ERIC COURCHESNE: So, it’s known from our from other studies that if — that, as the brain is developing from the second to the third trimester, that the brain goes from displaying a single layer in cortex — the cortex is the gray matter.
So, probably when your mother asks you to pay attention and to use your gray matter, she was talking about the cortex, where brain cells are located. The cortex is only about three millimeters thick. It’s pretty big sheath, but it has six layers. Each layer has specific types of cells.
Each one of those cells does a specific type of information processing. They all have to interact with each other. Cortex is formed in the second trimester. Initially, there is a single layer, then several layers, and then finally by about the third trimester, there are six layers.
Throughout that process, there are markers that indicate when those layers are forming, so there is a progression of development from not being defined, to being fully defined, where each cell type is defined by a genetic signature. We examined those genetic signatures.
And what we discovered was that there were places within the frontal cortex where those genetic signatures were absent, suggesting that this progression from being undefined to being defined as several layers and finally six layers in some — at some point failed to take place.
JUDY WOODRUFF: And what — what you can tell from this about what the cause or causes might be?
ERIC COURCHESNE: Well, there are a number of different possibilities.
One study recently would suggest that there’s a possible genetic cause that could be accounting for what we identified. But then there’s also the possibility that there could be environmental or maternal intrauterine events that are non-genetic that might be involved.
So the next steps in the sort of research is to identify what the triggers are that cause the failure of the normal progression of development of these six — the normal development of these layers of brain — of the cortex of the brain.
JUDY WOODRUFF: So you’re not able at this point to narrow it down? You said either genetic or environmental. Could be either one?
ERIC COURCHESNE: Or it could be a combination…
JUDY WOODRUFF: Combination.
ERIC COURCHESNE: … which could be that both are required.
But it does narrow it down to a very important point, which is that this evidence points to brain maldevelopment in autism beginning in pregnancy, very likely in the second and third trimesters, to a particular important part of the brain that’s important for the kinds of symptoms that are seen in autism.
It narrows it down to a type of defect that is common across the children in our — the autistic children in our study. In fact, about 91 percent of the children in our study displayed this defect. And that’s very exciting and unexpected, because autism is a clinically heterogeneous disorder. So many would have assumed that there would be lots of different types of defects, not one common type of defect.

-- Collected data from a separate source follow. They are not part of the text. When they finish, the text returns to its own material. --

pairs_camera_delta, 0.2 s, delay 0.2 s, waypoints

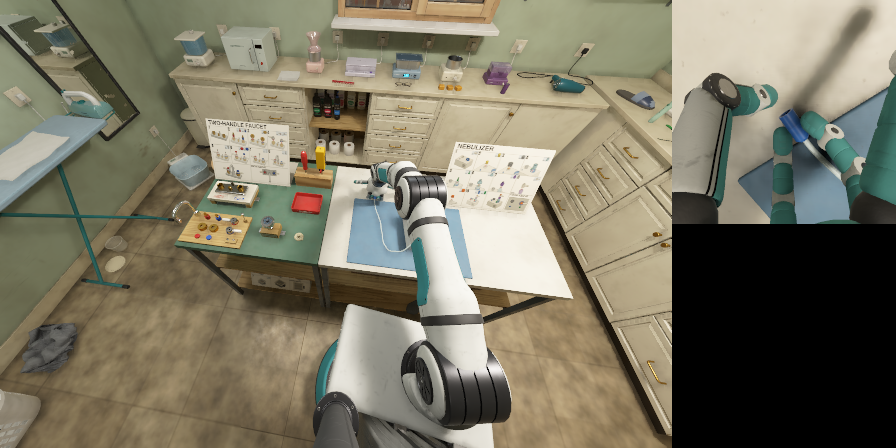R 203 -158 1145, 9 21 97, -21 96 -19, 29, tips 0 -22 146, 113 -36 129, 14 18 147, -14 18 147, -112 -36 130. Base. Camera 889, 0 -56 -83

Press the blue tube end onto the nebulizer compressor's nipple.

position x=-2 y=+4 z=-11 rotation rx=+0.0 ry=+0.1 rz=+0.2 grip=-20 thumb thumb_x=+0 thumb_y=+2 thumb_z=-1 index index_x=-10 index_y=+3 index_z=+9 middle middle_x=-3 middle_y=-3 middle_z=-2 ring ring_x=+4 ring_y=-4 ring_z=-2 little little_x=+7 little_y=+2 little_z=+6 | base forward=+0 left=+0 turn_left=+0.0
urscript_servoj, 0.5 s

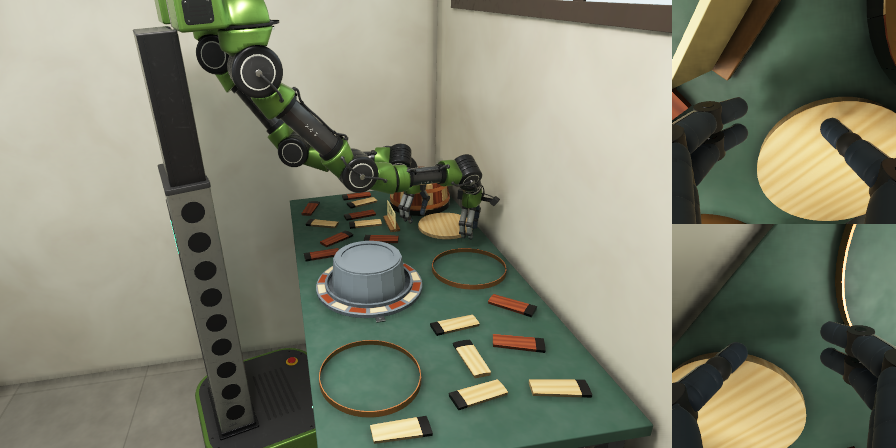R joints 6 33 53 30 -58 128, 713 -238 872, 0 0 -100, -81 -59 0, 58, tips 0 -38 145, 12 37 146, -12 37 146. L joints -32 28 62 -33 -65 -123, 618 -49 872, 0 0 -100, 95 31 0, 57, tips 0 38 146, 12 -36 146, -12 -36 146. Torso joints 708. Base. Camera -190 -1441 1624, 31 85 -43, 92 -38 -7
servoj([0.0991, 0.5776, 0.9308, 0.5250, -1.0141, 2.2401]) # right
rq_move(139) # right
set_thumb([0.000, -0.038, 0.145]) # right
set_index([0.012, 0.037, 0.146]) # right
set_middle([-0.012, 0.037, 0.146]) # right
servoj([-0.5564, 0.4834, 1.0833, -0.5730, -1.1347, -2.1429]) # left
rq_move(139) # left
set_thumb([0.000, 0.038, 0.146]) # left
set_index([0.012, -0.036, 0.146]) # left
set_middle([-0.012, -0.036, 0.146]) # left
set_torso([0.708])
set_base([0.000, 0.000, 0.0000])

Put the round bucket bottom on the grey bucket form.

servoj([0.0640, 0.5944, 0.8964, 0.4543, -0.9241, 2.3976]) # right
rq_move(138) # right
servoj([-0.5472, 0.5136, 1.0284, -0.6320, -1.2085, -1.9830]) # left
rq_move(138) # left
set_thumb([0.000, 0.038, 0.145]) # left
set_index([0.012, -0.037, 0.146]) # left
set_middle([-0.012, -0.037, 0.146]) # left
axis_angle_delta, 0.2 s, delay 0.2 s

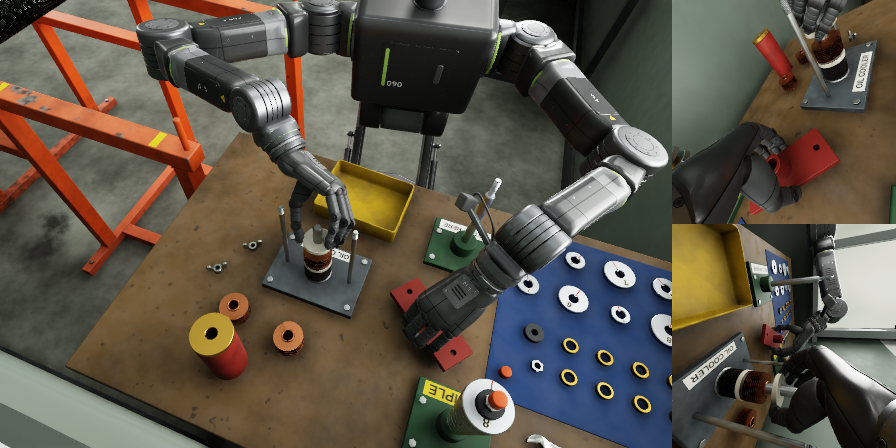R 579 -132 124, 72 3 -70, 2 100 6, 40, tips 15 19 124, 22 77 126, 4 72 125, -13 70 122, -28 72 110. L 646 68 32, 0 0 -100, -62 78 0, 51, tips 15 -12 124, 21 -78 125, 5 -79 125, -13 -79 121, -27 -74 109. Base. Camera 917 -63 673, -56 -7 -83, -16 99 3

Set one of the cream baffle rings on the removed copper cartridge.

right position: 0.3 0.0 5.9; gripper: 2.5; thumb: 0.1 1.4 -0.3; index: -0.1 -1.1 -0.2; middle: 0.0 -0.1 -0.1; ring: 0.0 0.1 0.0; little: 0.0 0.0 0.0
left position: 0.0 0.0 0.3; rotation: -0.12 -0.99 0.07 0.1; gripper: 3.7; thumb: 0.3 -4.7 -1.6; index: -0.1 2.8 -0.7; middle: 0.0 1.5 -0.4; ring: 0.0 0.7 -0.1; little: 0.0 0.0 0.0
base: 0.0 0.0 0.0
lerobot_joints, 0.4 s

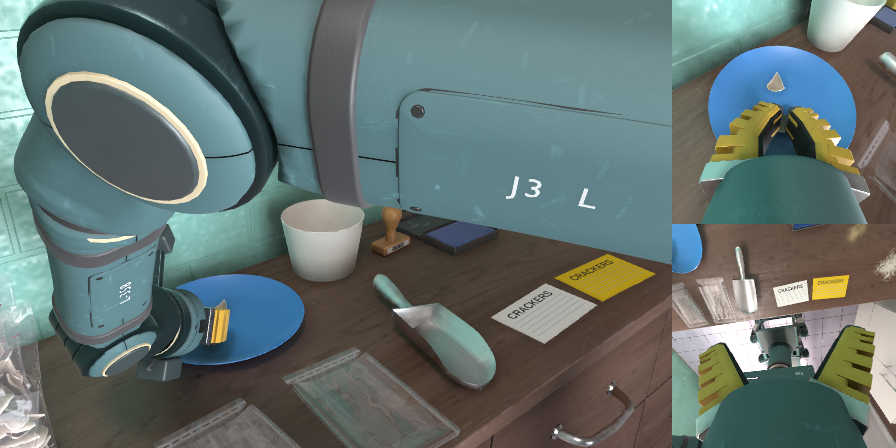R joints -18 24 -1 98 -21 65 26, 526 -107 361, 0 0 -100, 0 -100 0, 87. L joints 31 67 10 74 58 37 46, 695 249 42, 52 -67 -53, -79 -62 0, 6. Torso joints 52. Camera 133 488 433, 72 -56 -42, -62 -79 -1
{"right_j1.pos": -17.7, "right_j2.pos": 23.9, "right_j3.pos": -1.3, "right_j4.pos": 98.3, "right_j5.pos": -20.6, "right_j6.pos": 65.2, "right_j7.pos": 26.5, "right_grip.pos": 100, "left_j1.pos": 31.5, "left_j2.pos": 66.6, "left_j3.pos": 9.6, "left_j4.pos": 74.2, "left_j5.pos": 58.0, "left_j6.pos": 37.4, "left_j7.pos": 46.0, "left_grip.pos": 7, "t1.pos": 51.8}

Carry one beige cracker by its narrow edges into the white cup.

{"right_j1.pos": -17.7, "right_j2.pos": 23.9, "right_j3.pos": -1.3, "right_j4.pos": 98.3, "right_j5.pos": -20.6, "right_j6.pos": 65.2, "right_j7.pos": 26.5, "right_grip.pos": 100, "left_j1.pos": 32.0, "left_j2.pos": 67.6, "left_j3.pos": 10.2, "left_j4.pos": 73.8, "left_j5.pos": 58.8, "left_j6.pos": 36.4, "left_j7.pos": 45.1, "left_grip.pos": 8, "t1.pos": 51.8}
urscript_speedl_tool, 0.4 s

So what we found is very interesting because it suggests there could be a common underlying biology that is there at the beginning, so a common time, a commonplace, a common underlying neuropathology that begins this disorder. That will really help the search for the original triggers that cause autism. And it changes the direction of research from postnatal to prenatal.

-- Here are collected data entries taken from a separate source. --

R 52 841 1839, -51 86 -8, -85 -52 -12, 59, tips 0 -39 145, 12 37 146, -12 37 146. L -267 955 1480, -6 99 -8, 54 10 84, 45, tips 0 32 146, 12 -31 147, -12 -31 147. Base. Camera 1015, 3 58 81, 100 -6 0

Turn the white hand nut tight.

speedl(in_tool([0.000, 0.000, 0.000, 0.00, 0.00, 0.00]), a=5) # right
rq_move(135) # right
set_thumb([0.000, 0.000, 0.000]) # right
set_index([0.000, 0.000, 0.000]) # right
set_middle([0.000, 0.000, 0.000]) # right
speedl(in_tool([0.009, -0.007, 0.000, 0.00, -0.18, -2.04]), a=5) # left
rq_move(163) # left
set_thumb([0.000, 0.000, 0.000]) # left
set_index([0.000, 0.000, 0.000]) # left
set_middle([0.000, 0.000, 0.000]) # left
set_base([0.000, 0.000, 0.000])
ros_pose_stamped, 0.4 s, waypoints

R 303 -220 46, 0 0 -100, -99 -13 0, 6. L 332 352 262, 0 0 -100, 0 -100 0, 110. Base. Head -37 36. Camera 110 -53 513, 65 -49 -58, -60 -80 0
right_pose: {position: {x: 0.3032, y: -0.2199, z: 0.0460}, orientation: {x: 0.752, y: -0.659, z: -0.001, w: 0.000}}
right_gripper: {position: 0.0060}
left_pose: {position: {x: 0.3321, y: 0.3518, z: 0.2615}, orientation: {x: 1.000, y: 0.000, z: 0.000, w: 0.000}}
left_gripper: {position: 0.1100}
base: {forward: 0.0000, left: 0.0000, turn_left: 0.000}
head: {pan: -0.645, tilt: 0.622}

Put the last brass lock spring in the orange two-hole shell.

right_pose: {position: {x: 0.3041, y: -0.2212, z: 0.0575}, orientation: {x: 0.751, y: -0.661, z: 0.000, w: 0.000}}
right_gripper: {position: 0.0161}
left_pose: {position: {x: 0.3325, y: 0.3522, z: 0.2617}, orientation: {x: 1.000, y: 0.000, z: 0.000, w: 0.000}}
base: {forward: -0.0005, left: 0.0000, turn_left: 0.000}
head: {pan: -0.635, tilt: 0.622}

JUDY WOODRUFF: And so — and so my question is, is, what does it tell you about prevention, if anything?
ERIC COURCHESNE: It tells us what studies to do to determine what the triggers are. Knowing what the triggers are will then tell, reveal what prevention might be possible.

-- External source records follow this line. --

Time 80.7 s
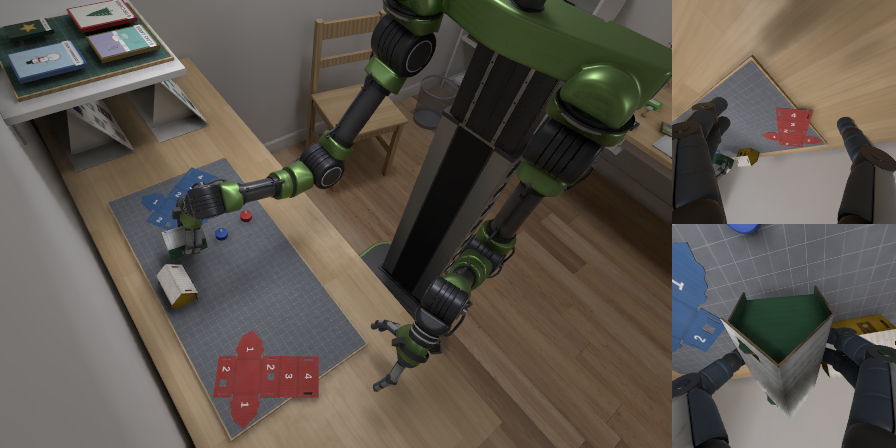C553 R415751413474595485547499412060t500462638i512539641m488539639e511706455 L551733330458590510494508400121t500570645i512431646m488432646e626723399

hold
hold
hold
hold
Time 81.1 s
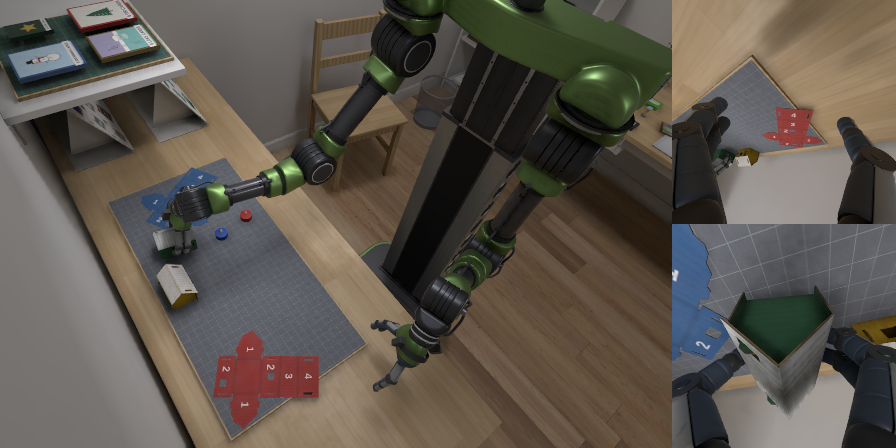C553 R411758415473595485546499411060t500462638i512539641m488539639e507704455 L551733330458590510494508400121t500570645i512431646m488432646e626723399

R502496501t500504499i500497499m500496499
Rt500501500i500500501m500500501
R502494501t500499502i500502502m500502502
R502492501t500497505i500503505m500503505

But it also gives clues as to what might be biomarkers for identifying autism at very young ages, perhaps as early as at the age of 1 to 2 years, so that kids can be identified at much younger ages, be referred for treatment at much younger ages, and thereby have a better outcome.
JUDY WOODRUFF: Well, there is — it’s fascinating research. And we appreciate your joining us, Eric Courchesne. Thank you.
ERIC COURCHESNE: Well, thank you. It was good to be here.